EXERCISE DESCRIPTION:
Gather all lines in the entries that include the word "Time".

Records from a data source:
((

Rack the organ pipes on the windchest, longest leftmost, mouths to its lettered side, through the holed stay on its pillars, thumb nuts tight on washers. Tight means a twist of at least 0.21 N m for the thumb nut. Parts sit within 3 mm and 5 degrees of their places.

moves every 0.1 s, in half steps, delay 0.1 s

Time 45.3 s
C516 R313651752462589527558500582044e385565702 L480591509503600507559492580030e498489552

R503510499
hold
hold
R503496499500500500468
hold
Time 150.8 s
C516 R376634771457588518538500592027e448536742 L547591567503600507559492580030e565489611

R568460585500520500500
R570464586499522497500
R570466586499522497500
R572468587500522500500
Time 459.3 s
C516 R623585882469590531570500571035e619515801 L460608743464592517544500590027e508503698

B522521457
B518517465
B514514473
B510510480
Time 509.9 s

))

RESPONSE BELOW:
Time 45.3 s
Time 150.8 s
Time 459.3 s
Time 509.9 s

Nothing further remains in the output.